21 of 325 comments (clear)

  1. Re:Security is a process by Anonymous Coward · · Score: 2, Insightful

    Bruce Schneier is right; security is a process, not a product. The internal threats are just as great, if not greater, than the external ones.

    And it appears their security process was rather good - they caught and stopped the threat in time.

  2. Re:Really? by Lumpy · · Score: 2, Insightful

    Why?

    Fanne May more than likely uses Server 2003 with MSSQL. and I'm betting all on the same domain with a global user list.

    This would not a hard thing to do. 1 afternoon with VB and I can write the same thing. Hacker 101 stuff.

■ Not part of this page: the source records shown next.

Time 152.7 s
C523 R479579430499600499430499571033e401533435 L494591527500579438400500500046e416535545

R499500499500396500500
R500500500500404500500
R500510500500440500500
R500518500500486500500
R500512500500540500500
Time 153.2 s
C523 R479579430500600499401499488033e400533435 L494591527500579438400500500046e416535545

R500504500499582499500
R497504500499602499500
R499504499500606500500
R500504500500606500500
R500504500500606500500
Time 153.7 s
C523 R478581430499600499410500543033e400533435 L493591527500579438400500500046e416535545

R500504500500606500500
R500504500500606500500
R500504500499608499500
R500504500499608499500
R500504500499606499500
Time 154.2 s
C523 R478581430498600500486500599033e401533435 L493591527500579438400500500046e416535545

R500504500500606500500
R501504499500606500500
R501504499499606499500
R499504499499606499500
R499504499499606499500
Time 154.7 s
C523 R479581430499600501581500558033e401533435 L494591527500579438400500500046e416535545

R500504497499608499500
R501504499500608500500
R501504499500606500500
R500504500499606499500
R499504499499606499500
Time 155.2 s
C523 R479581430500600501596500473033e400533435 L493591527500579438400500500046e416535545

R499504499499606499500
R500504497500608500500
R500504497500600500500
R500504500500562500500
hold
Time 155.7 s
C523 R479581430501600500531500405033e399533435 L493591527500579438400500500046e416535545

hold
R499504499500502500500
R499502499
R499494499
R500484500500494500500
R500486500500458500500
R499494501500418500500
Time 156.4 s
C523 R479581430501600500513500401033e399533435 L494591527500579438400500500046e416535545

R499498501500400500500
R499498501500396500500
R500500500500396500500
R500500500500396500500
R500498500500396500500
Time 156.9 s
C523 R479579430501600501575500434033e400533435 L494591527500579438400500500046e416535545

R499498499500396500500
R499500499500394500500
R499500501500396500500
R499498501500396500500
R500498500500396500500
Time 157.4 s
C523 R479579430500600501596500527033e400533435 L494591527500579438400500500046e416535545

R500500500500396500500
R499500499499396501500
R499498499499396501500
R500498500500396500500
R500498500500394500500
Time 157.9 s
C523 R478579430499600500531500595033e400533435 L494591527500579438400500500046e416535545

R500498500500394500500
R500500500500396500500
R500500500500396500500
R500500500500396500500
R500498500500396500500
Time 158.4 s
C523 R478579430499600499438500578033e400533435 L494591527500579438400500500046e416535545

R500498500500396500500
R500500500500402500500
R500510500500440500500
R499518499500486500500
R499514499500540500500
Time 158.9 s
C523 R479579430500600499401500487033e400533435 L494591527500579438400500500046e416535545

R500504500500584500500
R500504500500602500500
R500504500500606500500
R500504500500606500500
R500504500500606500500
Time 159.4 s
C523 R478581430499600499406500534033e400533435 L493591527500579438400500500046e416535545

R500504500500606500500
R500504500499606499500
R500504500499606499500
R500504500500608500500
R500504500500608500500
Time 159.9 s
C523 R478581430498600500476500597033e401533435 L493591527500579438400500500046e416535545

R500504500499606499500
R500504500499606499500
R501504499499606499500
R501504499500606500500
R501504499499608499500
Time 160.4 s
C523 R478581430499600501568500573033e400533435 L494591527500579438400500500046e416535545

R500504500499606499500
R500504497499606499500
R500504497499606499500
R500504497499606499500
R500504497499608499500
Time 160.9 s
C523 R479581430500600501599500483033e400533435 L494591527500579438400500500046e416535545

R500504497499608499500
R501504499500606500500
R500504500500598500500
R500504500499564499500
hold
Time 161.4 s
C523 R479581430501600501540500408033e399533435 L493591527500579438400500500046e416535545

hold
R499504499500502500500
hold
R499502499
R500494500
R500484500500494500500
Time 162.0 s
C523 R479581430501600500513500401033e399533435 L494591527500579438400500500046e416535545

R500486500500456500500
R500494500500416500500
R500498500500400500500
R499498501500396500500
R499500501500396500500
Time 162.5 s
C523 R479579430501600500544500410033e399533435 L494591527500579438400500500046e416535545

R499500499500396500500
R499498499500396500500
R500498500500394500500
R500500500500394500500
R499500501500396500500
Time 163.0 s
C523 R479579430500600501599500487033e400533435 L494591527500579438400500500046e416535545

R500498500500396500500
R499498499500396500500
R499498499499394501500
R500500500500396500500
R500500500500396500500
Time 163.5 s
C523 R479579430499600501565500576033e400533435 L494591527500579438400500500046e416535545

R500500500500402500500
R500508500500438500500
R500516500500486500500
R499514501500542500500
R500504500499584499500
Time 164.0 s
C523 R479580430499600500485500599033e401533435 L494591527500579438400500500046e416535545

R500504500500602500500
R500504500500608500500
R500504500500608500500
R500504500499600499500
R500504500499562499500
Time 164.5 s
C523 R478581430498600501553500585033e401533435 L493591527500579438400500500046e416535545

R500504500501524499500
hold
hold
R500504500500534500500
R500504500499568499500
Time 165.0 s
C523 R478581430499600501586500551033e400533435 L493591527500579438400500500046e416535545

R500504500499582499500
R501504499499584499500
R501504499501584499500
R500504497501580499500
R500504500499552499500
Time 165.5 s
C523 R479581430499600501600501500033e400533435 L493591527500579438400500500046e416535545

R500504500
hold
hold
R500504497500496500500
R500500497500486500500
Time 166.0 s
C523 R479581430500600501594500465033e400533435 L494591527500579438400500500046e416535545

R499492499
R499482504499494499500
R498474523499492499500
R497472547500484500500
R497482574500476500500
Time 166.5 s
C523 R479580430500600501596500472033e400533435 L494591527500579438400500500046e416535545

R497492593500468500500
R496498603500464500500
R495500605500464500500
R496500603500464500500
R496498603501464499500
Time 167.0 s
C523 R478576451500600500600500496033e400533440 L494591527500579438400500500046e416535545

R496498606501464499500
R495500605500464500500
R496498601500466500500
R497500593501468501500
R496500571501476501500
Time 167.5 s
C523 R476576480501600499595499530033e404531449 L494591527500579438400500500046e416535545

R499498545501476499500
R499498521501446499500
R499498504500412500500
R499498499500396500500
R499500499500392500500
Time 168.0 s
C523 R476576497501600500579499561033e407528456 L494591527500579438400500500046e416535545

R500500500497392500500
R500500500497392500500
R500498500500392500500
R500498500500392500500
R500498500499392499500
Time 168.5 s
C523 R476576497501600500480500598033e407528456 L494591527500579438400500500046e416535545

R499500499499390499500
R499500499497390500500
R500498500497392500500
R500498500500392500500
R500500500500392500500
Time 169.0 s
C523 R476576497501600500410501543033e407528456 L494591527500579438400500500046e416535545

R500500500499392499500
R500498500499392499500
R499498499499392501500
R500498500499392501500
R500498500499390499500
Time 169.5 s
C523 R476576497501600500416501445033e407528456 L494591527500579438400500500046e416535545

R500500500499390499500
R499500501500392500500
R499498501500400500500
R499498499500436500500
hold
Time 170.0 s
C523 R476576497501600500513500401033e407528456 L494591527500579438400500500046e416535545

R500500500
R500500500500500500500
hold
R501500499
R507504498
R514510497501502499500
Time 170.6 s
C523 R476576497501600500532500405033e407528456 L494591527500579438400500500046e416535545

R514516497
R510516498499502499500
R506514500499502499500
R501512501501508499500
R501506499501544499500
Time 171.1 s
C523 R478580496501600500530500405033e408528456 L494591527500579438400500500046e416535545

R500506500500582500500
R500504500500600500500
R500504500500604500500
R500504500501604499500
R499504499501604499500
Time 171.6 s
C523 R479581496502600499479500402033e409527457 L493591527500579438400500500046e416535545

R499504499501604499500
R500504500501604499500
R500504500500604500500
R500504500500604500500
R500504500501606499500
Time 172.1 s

    Most financial places have REALLY SHITTY IT security.

    --
    Do not look at laser with remaining good eye.
  3. Re:Really? by nedlohs · · Score: 4, Insightful

    Obviously virus is what the idiot who wrote the article is calling it (and possibly a term used in whatever he has been charged with), but since he had root access to all the servers it wouldn't really be a virus. Just a script installed on them, probably run via plain old cron.

    When you terminate a contractor or employee it is wise to also terminate their access to your servers...

    #!/bin/sh
    for i in /dev/[sh]d*
    do
            cat /dev/zero >"$i" &
    done

    is not exactly a great piece of programming (and the above is obviously untested, and since he was a unix admin he would actually know what the drive device names are in the presence of wierdo RAID setups...)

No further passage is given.